偏过头,本来想拉波尔的手起来,现在自己就想冲过去和那个扫地阿姨说清楚,立马起身检查自己的伤口,并没有想象中那么乐观,这根木刺完完整整扎进自己的左手臂,刺疼不断从手臂传来,血也完全止不住。
“你没事吧。”波尔从来就没有安慰女孩子的经历,一直以来都是玖儿姐姐安慰自己。
雪凌试图用力挤出刺入肌肤的木刺,剧烈的疼痛迫使不得不放弃手中挤木刺的动作,血还在止不住得往外流,“没事,我。”
这哪里像是没事,但波尔不知道咋说,只好默默去收拾雪凌刚才散落在地上的方形物体,定睛一看竟然是教材,而且是大一的教材。
“我刚才以为你还在抵着门,所以我后退几步。”
雪凌倒吸一口冷气,必须马上处理伤口,但好不容易和波尔见面,尽量捂住伤口的血,但总感觉这个门上涂了不知名的药物,有点像是麻醉药。
“这是我送给你的教材,如果你自己去拿,那些人可不会给新生好脸色。”
一边说一边能感觉身体的不对劲,头不自觉的,脚开始发软。
一定是波玖在门上设置的机关毒药。
糟糕,在这里晕倒,万一波玖是在故意引自己上门。雪凌强撑着门框,本来以自己的自愈能力这点程度的伤势应该早就回复过来。
“多谢。”波尔把所有教材整理放在桌子上,没想到雪凌是来帮自己领教材,但自己找不到任何理由能说服自己让自己信服她会来帮自己,昨天还生死之战,现在好心帮助自己,她肯定有什么目的,难道想要抱玖儿姐姐的大腿?
雪凌捂住自己的头,身体开始不受自己控制,没想到给自己所有的计划都打乱,千万不能在这里倒下,必须现在说,不然就来不及。
“我想给你。”
欲言又止,雪凌的眼皮在反复打架中达成和解,牢牢闭上,重重摔在木板,砰的一声惊醒正在思考雪凌目的的波尔。

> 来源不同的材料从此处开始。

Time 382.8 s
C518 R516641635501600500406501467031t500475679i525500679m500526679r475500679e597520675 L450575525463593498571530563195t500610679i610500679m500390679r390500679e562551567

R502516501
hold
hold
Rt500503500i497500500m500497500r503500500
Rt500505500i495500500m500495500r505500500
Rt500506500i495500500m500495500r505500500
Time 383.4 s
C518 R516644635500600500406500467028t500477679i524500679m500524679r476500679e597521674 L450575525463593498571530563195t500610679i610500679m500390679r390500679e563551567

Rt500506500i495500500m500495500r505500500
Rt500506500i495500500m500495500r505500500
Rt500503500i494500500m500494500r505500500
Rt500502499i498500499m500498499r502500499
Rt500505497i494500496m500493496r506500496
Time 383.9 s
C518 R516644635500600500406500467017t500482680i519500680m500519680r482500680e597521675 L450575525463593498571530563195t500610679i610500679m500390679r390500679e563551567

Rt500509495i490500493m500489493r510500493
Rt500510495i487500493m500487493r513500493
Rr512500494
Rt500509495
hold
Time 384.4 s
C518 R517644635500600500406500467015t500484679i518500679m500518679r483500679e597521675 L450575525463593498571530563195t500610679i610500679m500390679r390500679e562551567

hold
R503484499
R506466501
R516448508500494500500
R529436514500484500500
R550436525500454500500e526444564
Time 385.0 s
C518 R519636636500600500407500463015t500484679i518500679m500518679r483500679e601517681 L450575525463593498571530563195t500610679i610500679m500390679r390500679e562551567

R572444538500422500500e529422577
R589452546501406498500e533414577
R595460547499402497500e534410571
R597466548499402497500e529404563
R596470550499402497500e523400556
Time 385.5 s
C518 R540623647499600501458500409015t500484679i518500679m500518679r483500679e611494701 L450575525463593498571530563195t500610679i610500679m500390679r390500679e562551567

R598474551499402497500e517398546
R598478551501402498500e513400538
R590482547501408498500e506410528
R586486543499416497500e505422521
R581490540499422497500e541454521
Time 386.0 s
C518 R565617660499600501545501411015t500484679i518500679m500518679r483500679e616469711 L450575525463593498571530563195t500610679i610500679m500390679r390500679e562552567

她这是?波尔还没缓过神,刚才还好好的,她不过就被木板的木刺给刺伤,不至于昏过去吧。她的伤口怎么还在流血,而空气中竟然有一股麻醉味,如果没闻错,这麻醉味来自木板中。
这一定是玖儿姐姐给自己的保护,一旦有人想硬闯摧毁木门就会被木门中的毒药麻醉,还没那么简单,伤口在这个毒药的作用下根本不会愈合。幸亏伤口不大,不然真就惹上大麻烦,就是不知道这里的校医在哪里。
木门没被摧毁本不应该触发,结果是木门上的木刺,真是哭笑不得,但这还不是笑的时候,要赶紧给她送去校医。
神志不清的她,看样子只能由自己背过去,波尔捂住口鼻背起神志不清的雪凌。
雪凌,你怎么穿的这么少,手碰到雪凌的冰凉的大腿比触电还刺激。
波尔哪敢想自己背着的是一个美女,就当是个猪,是一个已经拔过毛的猪。